This tube could be the spot for a city on the moon
OREANDA-NEWS A large open lava tube in the Marius Hills region of the moon could protect astronauts from hazardous conditions on the surface.
No one has ever been on the moon longer than three days, largely because space suits alone can’t shield astronauts from its elements: extreme temperature variation, radiation, and meteorite impacts.
Unlike Earth, the moon has no atmosphere or magnetic field to protects its inhabitants, and scientists say the safest place to seek shelter is the inside of one of these tubes.
The Marius Hills Skylight, as observed by the Japanese SELENE/Kaguya research team. (Credit: NASA/Goddard/Arizona State University)
Lava tubes are naturally occurring channels formed when a lava flow develops a hard crust, which thickens and forms a roof above the still-flowing lava stream. Once the lava stops flowing, the tunnel sometimes drains, forming a hollow void.
“It’s important to know where and how big lunar lava tubes are if we’re ever going to construct a lunar base,” says Junichi Haruyama, a senior researcher at JAXA, Japan’s space agency.
“But knowing these things is also important for basic science. We might get new types of rock samples, heat flow data, and lunar quake observation data.”
JAXA analyzed radar data from the SELENE spacecraft to detect underlying lava tubes. Near an entrance to the tube called the Marius Hills Skylight, they found a distinctive echo pattern: a decrease in echo power followed by a large second echo peak, which they believe is evidence of a tube.
The two echoes correspond to radar reflections from the moon’s surface and the floor and ceiling of the open tube. The team found similar echo patterns at several locations around the hole, indicating there may be more than one.
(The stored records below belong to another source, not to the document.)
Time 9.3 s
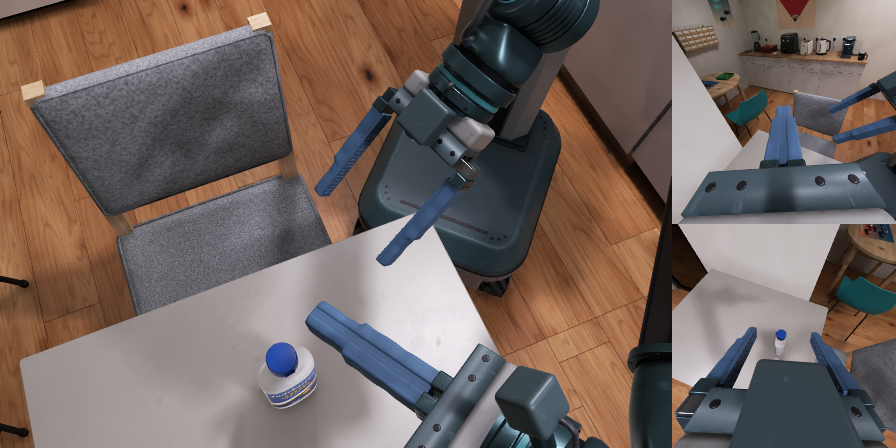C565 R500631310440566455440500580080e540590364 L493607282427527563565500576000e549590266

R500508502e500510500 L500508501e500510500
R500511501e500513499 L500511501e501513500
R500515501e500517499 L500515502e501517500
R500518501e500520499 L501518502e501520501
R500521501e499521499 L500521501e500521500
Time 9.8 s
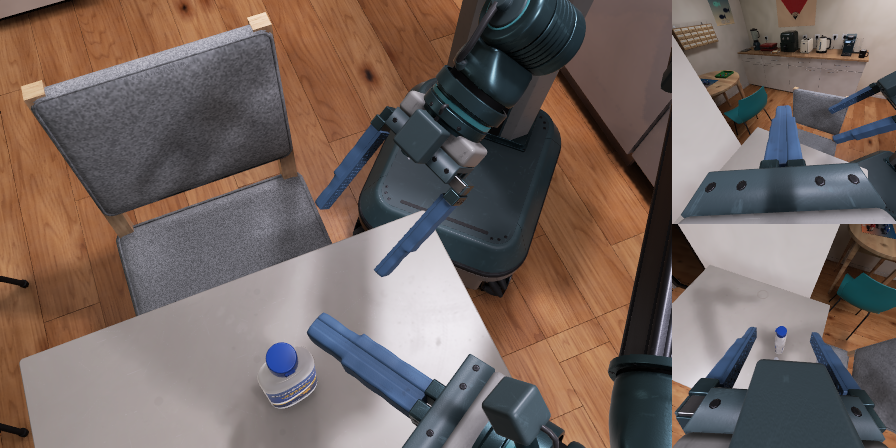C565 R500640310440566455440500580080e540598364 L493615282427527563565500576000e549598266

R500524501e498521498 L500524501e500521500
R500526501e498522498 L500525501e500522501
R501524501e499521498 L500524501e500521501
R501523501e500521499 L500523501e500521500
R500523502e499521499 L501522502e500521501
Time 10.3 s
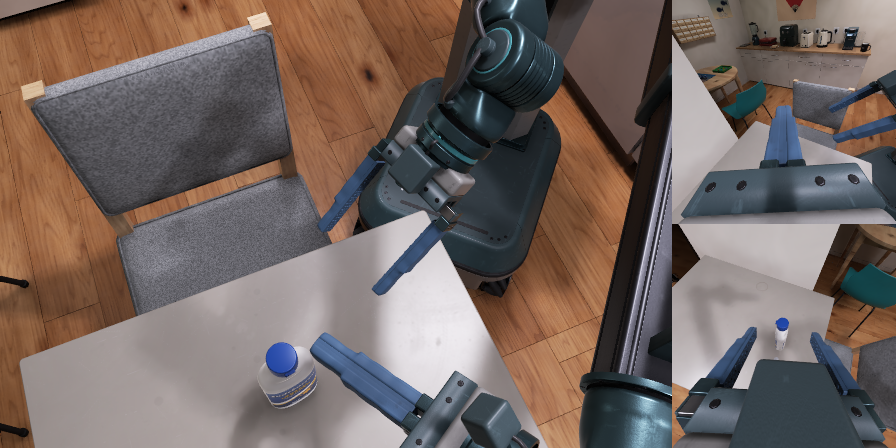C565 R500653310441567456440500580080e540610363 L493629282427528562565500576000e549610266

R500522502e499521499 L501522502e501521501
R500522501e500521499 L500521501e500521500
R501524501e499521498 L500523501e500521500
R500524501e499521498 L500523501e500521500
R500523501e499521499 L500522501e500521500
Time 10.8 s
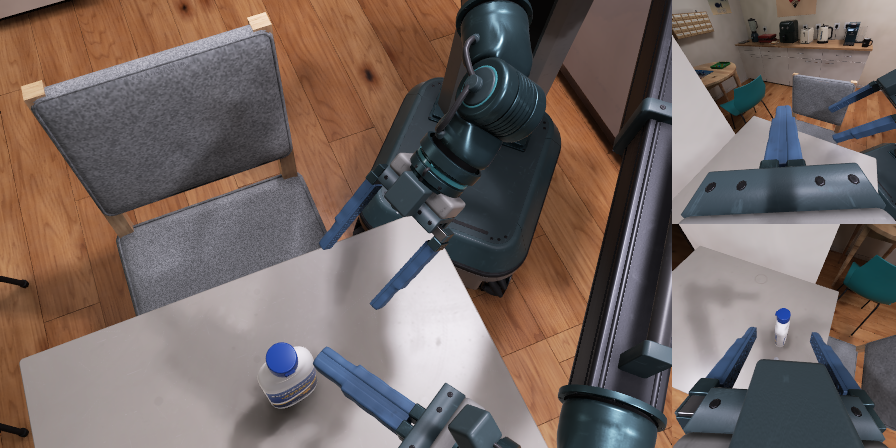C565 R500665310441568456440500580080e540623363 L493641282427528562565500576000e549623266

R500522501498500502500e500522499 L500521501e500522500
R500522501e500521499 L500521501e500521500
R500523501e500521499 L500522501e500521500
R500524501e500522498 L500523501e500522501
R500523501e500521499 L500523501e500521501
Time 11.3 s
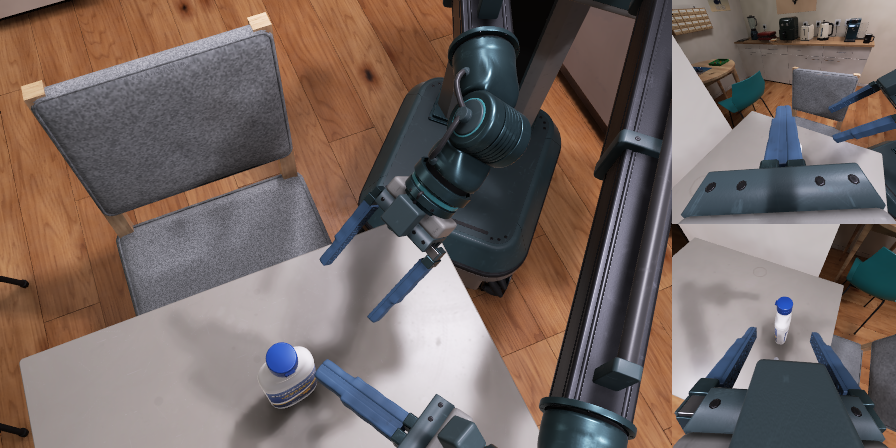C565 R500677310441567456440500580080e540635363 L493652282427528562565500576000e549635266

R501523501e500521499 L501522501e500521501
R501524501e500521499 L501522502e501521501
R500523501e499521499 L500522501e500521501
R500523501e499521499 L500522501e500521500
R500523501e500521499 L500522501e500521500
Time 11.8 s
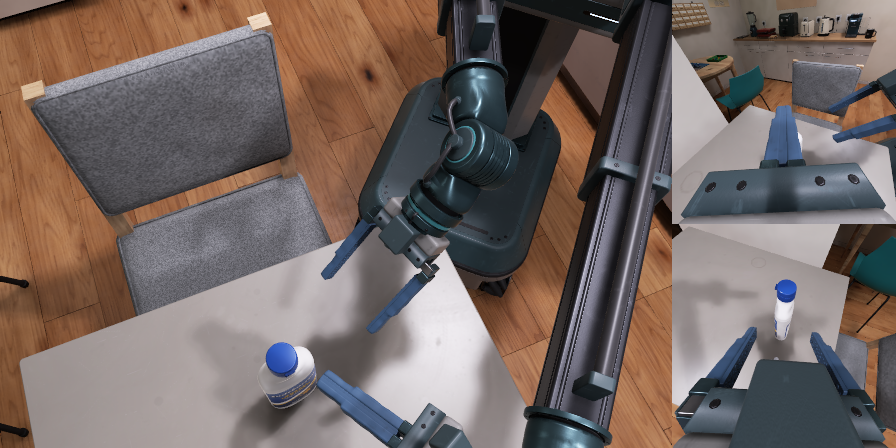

SELENE’s radar system wasn’t designed to detect lava tubes—it was built to study the origins of the moon and its geologic evolution. For these reasons, it didn’t fly close enough to the moon’s surface to get extremely accurate information on what is (or isn’t) underneath.
When the JAXA team decided to use their data to try and find lava tubes, they consulted scientists from the GRAIL mission, a NASA effort to collect high-quality data on the moon’s gravitational field.
By surveying the areas where GRAIL had identified mass deficits, or less mass under the surface, they narrowed down the data they needed to analyze.
“They knew about the skylight in the Marius Hills, but they didn’t have any idea how far that underground cavity might have gone,” says Jay Melosh, a GRAIL co-investigator and professor of earth, atmospheric, and planetary sciences at Purdue University.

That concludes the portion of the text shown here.